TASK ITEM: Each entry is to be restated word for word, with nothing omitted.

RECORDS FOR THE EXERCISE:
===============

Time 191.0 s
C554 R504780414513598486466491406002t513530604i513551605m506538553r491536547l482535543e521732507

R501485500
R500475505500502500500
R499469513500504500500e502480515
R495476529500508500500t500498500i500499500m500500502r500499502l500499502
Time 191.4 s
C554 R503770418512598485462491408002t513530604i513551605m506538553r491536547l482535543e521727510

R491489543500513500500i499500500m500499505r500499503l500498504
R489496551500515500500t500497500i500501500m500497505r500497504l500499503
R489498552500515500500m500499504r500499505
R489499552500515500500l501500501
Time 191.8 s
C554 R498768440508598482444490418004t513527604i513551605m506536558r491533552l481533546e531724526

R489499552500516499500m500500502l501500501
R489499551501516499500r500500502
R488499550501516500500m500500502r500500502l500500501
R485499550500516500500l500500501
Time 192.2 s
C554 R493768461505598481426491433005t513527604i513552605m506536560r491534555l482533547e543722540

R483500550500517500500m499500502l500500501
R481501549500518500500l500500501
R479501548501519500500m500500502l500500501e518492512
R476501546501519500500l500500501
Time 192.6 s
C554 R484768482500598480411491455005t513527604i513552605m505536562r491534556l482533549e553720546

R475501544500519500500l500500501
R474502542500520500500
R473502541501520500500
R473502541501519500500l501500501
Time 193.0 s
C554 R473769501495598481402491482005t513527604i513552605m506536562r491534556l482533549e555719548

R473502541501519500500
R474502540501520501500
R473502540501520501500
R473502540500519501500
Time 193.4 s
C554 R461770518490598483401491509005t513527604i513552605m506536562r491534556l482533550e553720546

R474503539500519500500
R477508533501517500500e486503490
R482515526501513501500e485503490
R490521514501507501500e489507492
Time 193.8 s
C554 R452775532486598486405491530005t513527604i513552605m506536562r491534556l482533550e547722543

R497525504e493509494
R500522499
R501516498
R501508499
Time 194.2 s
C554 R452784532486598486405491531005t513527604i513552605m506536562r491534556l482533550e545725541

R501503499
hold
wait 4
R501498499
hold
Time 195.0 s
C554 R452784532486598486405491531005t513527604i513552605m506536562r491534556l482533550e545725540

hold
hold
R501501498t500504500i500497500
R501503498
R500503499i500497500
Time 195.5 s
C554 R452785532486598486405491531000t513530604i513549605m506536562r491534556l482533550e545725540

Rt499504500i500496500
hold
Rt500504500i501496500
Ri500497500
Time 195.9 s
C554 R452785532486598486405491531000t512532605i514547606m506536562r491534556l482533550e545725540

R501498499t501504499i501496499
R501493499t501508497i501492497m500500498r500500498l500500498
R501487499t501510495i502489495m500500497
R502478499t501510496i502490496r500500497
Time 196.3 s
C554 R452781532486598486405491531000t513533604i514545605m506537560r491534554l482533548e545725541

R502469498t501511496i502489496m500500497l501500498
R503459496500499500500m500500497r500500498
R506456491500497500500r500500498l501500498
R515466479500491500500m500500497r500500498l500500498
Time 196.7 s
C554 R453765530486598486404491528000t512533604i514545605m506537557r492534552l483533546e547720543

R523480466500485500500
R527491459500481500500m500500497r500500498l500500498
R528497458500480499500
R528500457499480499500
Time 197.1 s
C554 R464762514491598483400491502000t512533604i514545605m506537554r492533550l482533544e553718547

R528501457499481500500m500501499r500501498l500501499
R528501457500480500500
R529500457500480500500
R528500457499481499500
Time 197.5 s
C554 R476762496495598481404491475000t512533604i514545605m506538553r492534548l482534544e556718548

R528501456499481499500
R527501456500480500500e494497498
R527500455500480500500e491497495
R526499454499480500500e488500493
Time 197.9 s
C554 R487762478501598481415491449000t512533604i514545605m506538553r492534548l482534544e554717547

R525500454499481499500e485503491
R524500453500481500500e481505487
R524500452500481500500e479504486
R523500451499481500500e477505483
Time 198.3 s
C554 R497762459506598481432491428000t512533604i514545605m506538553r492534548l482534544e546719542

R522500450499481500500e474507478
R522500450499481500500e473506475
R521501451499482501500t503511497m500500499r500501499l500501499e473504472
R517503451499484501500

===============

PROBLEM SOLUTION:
Time 191.0 s
C554 R504780414513598486466491406002t513530604i513551605m506538553r491536547l482535543e521732507

R501485500
R500475505500502500500
R499469513500504500500e502480515
R495476529500508500500t500498500i500499500m500500502r500499502l500499502
Time 191.4 s
C554 R503770418512598485462491408002t513530604i513551605m506538553r491536547l482535543e521727510

R491489543500513500500i499500500m500499505r500499503l500498504
R489496551500515500500t500497500i500501500m500497505r500497504l500499503
R489498552500515500500m500499504r500499505
R489499552500515500500l501500501
Time 191.8 s
C554 R498768440508598482444490418004t513527604i513551605m506536558r491533552l481533546e531724526

R489499552500516499500m500500502l501500501
R489499551501516499500r500500502
R488499550501516500500m500500502r500500502l500500501
R485499550500516500500l500500501
Time 192.2 s
C554 R493768461505598481426491433005t513527604i513552605m506536560r491534555l482533547e543722540

R483500550500517500500m499500502l500500501
R481501549500518500500l500500501
R479501548501519500500m500500502l500500501e518492512
R476501546501519500500l500500501
Time 192.6 s
C554 R484768482500598480411491455005t513527604i513552605m505536562r491534556l482533549e553720546

R475501544500519500500l500500501
R474502542500520500500
R473502541501520500500
R473502541501519500500l501500501
Time 193.0 s
C554 R473769501495598481402491482005t513527604i513552605m506536562r491534556l482533549e555719548

R473502541501519500500
R474502540501520501500
R473502540501520501500
R473502540500519501500
Time 193.4 s
C554 R461770518490598483401491509005t513527604i513552605m506536562r491534556l482533550e553720546

R474503539500519500500
R477508533501517500500e486503490
R482515526501513501500e485503490
R490521514501507501500e489507492
Time 193.8 s
C554 R452775532486598486405491530005t513527604i513552605m506536562r491534556l482533550e547722543

R497525504e493509494
R500522499
R501516498
R501508499
Time 194.2 s
C554 R452784532486598486405491531005t513527604i513552605m506536562r491534556l482533550e545725541

R501503499
hold
wait 4
R501498499
hold
Time 195.0 s
C554 R452784532486598486405491531005t513527604i513552605m506536562r491534556l482533550e545725540

hold
hold
R501501498t500504500i500497500
R501503498
R500503499i500497500
Time 195.5 s
C554 R452785532486598486405491531000t513530604i513549605m506536562r491534556l482533550e545725540

Rt499504500i500496500
hold
Rt500504500i501496500
Ri500497500
Time 195.9 s
C554 R452785532486598486405491531000t512532605i514547606m506536562r491534556l482533550e545725540

R501498499t501504499i501496499
R501493499t501508497i501492497m500500498r500500498l500500498
R501487499t501510495i502489495m500500497
R502478499t501510496i502490496r500500497
Time 196.3 s
C554 R452781532486598486405491531000t513533604i514545605m506537560r491534554l482533548e545725541

R502469498t501511496i502489496m500500497l501500498
R503459496500499500500m500500497r500500498
R506456491500497500500r500500498l501500498
R515466479500491500500m500500497r500500498l500500498
Time 196.7 s
C554 R453765530486598486404491528000t512533604i514545605m506537557r492534552l483533546e547720543

R523480466500485500500
R527491459500481500500m500500497r500500498l500500498
R528497458500480499500
R528500457499480499500
Time 197.1 s
C554 R464762514491598483400491502000t512533604i514545605m506537554r492533550l482533544e553718547

R528501457499481500500m500501499r500501498l500501499
R528501457500480500500
R529500457500480500500
R528500457499481499500
Time 197.5 s
C554 R476762496495598481404491475000t512533604i514545605m506538553r492534548l482534544e556718548

R528501456499481499500
R527501456500480500500e494497498
R527500455500480500500e491497495
R526499454499480500500e488500493
Time 197.9 s
C554 R487762478501598481415491449000t512533604i514545605m506538553r492534548l482534544e554717547

R525500454499481499500e485503491
R524500453500481500500e481505487
R524500452500481500500e479504486
R523500451499481500500e477505483
Time 198.3 s
C554 R497762459506598481432491428000t512533604i514545605m506538553r492534548l482534544e546719542

R522500450499481500500e474507478
R522500450499481500500e473506475
R521501451499482501500t503511497m500500499r500501499l500501499e473504472
R517503451499484501500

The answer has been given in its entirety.